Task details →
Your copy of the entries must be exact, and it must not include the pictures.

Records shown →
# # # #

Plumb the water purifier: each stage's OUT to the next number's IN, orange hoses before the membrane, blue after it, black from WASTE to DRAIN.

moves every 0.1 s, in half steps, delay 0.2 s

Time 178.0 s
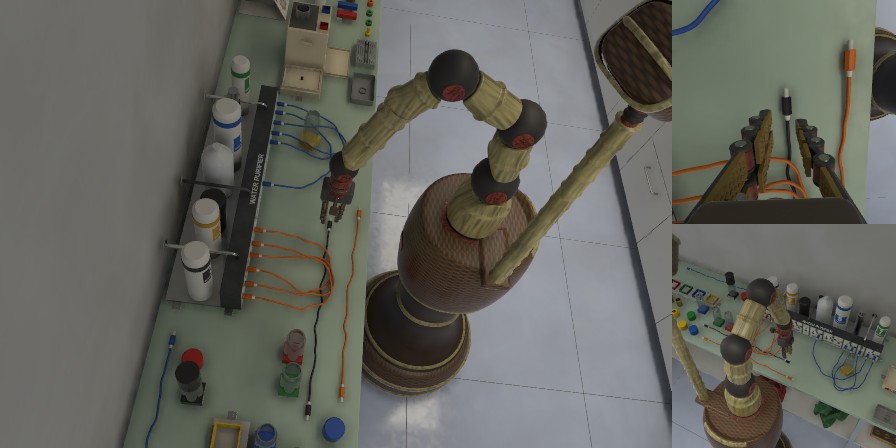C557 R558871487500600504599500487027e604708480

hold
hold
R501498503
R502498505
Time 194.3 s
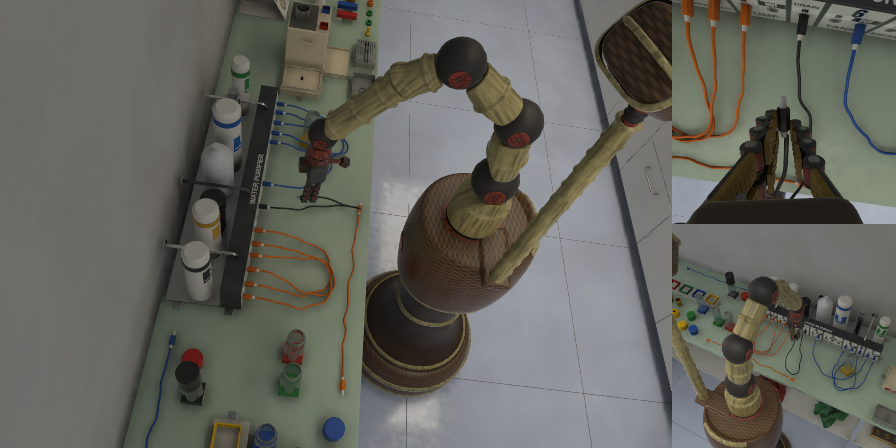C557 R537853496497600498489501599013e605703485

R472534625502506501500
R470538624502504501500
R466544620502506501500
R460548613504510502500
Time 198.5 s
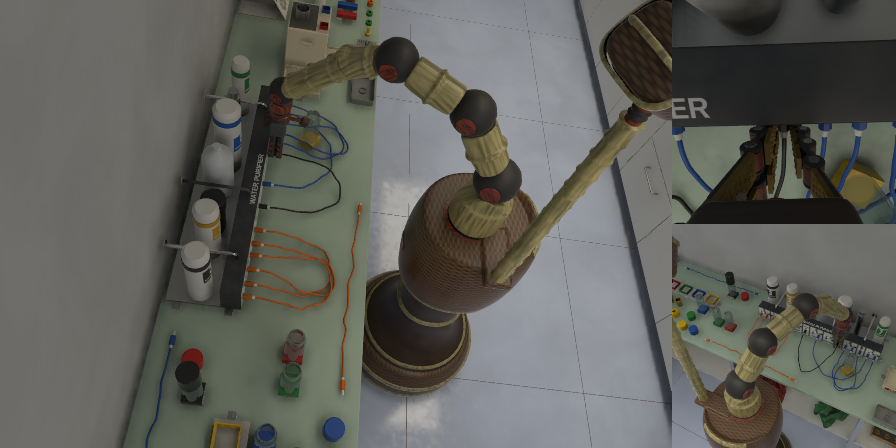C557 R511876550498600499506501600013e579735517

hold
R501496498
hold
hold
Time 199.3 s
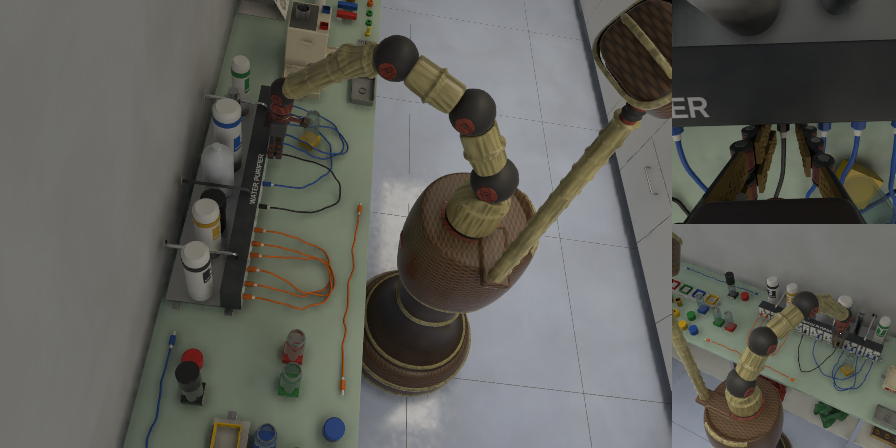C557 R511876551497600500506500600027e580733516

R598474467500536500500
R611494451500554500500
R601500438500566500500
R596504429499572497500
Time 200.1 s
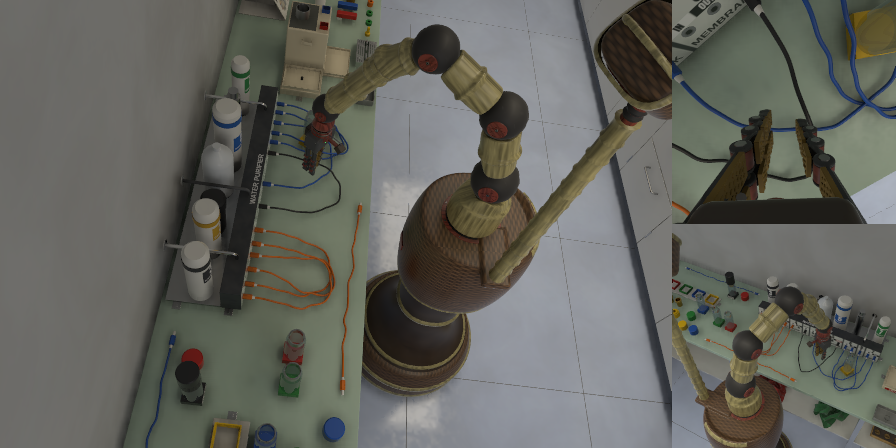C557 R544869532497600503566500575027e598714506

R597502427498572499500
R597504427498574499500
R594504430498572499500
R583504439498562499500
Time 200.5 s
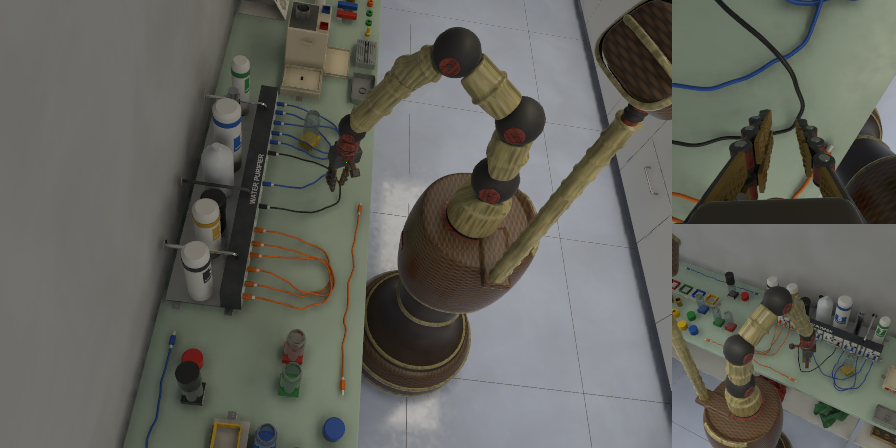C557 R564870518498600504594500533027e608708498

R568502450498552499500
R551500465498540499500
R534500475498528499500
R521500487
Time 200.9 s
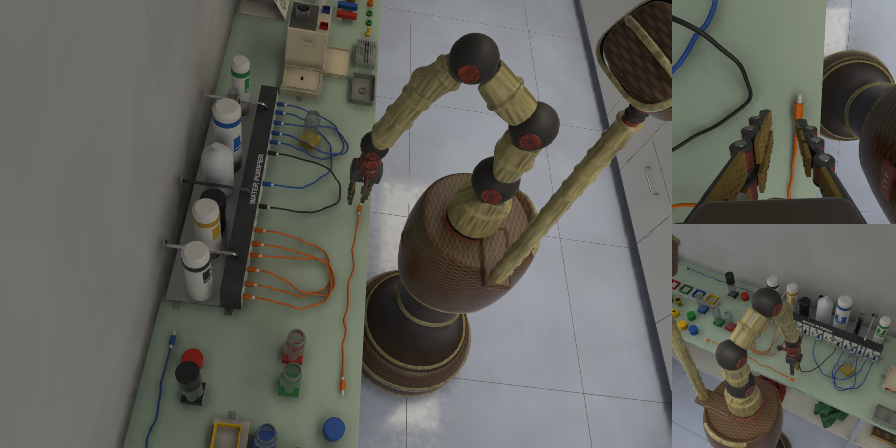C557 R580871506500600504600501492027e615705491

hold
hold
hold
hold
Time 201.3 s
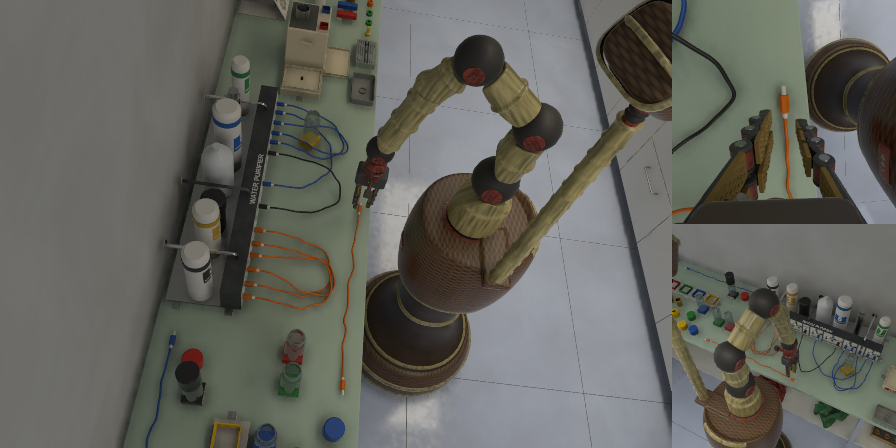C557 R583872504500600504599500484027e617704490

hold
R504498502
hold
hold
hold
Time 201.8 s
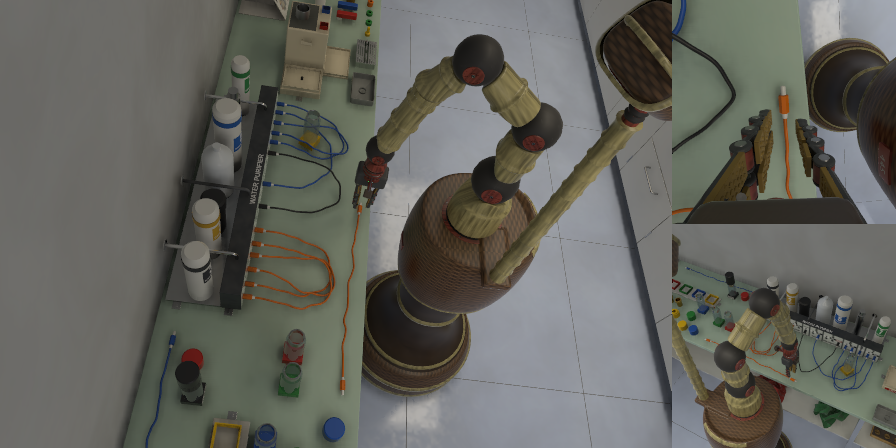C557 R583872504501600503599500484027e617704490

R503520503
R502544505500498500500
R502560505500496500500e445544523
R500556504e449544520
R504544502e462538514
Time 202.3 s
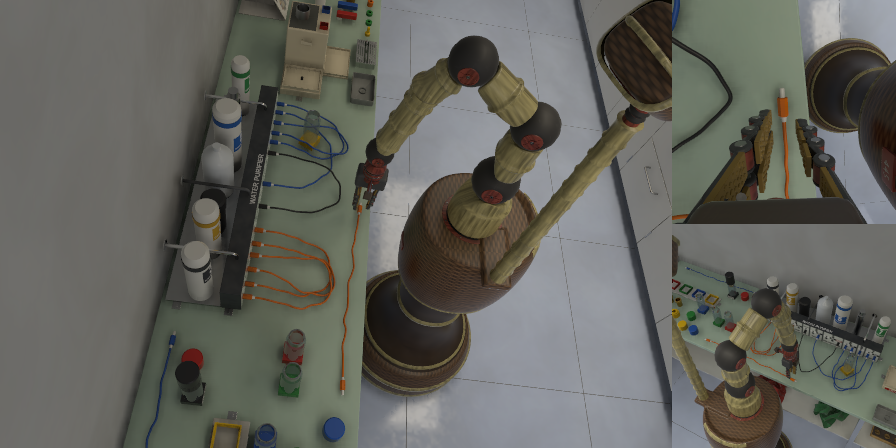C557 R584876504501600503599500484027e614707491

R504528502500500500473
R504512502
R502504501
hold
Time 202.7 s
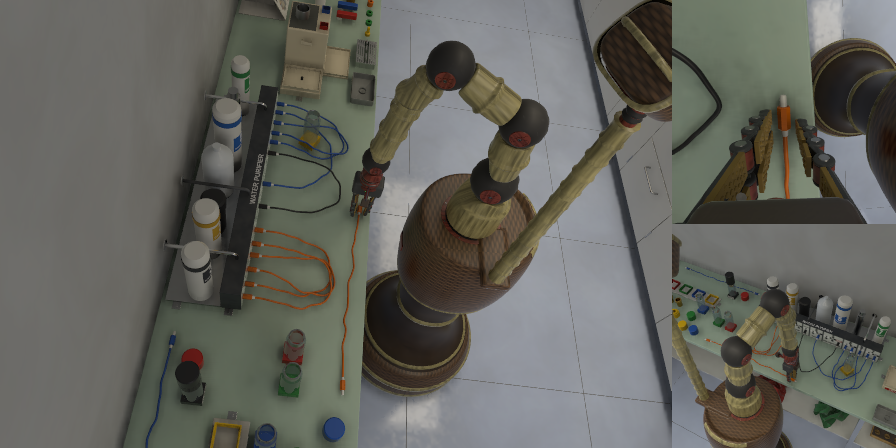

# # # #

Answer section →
Plumb the water purifier: each stage's OUT to the next number's IN, orange hoses before the membrane, blue after it, black from WASTE to DRAIN.

moves every 0.1 s, in half steps, delay 0.2 s

Time 178.0 s
C557 R558871487500600504599500487027e604708480

hold
hold
R501498503
R502498505
Time 194.3 s
C557 R537853496497600498489501599013e605703485

R472534625502506501500
R470538624502504501500
R466544620502506501500
R460548613504510502500
Time 198.5 s
C557 R511876550498600499506501600013e579735517

hold
R501496498
hold
hold
Time 199.3 s
C557 R511876551497600500506500600027e580733516

R598474467500536500500
R611494451500554500500
R601500438500566500500
R596504429499572497500
Time 200.1 s
C557 R544869532497600503566500575027e598714506

R597502427498572499500
R597504427498574499500
R594504430498572499500
R583504439498562499500
Time 200.5 s
C557 R564870518498600504594500533027e608708498

R568502450498552499500
R551500465498540499500
R534500475498528499500
R521500487
Time 200.9 s
C557 R580871506500600504600501492027e615705491

hold
hold
hold
hold
Time 201.3 s
C557 R583872504500600504599500484027e617704490

hold
R504498502
hold
hold
hold
Time 201.8 s
C557 R583872504501600503599500484027e617704490

R503520503
R502544505500498500500
R502560505500496500500e445544523
R500556504e449544520
R504544502e462538514
Time 202.3 s
C557 R584876504501600503599500484027e614707491

R504528502500500500473
R504512502
R502504501
hold
Time 202.7 s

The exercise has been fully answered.